Given $(f(t)) _{t \ge 0}$, a stochastic process with almost sure continuous paths adapted to the filtration $\mathcal{F}_t = \sigma(W_s : s\le t)$, where $W_s$ is a wiener process.
If we define $$ f_n(t) = \begin{cases} n\int_{\frac{k-1}{n}}^{\frac{k}{n}}f(s)ds, & \frac{k}{n} \le t < \frac{k+1}{n} ~\text{for}~ k = 1, 2, \cdots, n^2-1 \\ 0, & \text{otherwise} \end{cases} $$ why is $(f_n(t))_{t \ge 0}$ a sequence of random step processes? Furthermore, why do we have $$ \lim_{n\to\infty} \int_{0}^N |f(t)-f_n(t)|^2dt = 0, $$ for any fixed $N$ by the continuity path property of $f$?
1) From Jensen, $$\left(\frac{1}{b-a}\int_a^b f\right)^2\leq \frac{1}{b-a}\int_a^b f^2.$$ Take $a=\frac{k-1}{n}$ and $b=\frac{k}{n}$ yields $$\left(\int_{(k-1)/n}^{k/n} f\right)^2=\frac{1}{n^2}\left(n\int_{(k-1)/n}^{k/n}f\right)^2\leq \frac{1}{n}\int_{(k-1)/n}^{k/n}f^2,$$ and thus your result.

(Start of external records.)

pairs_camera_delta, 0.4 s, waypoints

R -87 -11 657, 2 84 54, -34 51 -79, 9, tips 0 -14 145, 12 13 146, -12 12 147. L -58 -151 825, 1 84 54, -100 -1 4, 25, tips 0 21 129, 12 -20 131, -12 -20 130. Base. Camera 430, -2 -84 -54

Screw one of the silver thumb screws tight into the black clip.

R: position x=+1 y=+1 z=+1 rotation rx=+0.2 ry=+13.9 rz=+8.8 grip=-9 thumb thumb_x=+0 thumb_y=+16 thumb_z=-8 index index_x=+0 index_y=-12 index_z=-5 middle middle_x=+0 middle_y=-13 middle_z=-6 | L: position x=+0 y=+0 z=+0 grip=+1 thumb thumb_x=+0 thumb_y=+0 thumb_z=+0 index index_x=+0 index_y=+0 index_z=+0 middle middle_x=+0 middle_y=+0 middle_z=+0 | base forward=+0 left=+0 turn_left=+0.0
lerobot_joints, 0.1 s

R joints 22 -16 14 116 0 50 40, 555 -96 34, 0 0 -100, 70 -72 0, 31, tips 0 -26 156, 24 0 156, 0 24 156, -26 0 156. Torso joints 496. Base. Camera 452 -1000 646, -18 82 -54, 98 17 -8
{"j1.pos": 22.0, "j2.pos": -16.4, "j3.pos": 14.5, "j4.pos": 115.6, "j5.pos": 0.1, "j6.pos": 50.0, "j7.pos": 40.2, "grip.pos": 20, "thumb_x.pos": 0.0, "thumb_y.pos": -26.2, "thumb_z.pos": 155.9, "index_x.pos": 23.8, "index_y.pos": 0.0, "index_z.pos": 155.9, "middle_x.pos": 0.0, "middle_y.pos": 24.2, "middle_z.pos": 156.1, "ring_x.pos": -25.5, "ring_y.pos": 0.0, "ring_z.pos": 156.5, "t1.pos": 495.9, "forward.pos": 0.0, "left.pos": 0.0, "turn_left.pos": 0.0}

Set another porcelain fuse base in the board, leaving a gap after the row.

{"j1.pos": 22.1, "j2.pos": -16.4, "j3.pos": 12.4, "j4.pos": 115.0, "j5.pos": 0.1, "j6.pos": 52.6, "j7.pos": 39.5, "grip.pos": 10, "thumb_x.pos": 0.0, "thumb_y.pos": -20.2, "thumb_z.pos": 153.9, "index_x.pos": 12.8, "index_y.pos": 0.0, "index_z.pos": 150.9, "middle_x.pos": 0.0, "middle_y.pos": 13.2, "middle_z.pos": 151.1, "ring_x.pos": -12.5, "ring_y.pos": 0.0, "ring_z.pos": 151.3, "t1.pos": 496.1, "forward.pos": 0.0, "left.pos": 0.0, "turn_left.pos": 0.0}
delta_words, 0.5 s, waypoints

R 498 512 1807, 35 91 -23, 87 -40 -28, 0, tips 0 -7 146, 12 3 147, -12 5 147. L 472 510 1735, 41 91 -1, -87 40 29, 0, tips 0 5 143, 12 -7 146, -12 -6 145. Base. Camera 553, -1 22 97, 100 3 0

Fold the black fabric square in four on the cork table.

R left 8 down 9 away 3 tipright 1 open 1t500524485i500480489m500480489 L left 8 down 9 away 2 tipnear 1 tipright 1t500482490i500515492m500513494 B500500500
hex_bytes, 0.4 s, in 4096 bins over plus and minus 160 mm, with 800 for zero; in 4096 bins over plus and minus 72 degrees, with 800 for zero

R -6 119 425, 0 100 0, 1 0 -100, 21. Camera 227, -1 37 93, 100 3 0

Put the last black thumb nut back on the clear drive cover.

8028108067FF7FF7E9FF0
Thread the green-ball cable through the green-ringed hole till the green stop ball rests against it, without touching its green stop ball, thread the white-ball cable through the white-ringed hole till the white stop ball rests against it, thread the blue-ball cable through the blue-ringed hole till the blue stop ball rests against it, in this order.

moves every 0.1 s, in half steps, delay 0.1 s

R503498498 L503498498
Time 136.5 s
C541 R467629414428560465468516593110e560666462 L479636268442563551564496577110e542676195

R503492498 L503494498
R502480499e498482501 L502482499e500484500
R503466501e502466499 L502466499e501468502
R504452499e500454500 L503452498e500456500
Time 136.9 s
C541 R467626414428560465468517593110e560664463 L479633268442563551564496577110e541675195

2) If $\mathbb E[\int_0^\infty f^2]<\infty $, then $\int_0^\infty f^2<\infty $ a.s. Now, you can prove that if $\int_0^\infty f^2$ converges, then $\lim_{N\to \infty }\int_N^\infty f^2=0$ (which is rather straightforward...)
3) \begin{align*} \int_0^N|f(t)-f_n(t)|^2\,\mathrm d t&=\int_0^N\left|n\int_{(\lfloor tn\rfloor-1)/n }^{\lfloor nt\rfloor/n }f(t)-f(u)\,\mathrm d u\right|^2\,\mathrm d t\\ &\leq \int_0^N\underbrace{\int_{(\lfloor tn\rfloor-1)/n }^{\lfloor nt\rfloor/n }|f(t)-f(u)|^2\,\mathrm d u}_{:=I_n(t)}\,\mathrm d t \end{align*}
where the last inequality follow from 1). Finally, you have that $I_n(t)\to 0$ when $n\to \infty $ and $|I_n(t)|\leq 4\|f\|_{L^\infty (0,N)} $, and thus $(I_n)$ is uniformly bounded. Therefore, Dominated convergence theorem allow you to conclude.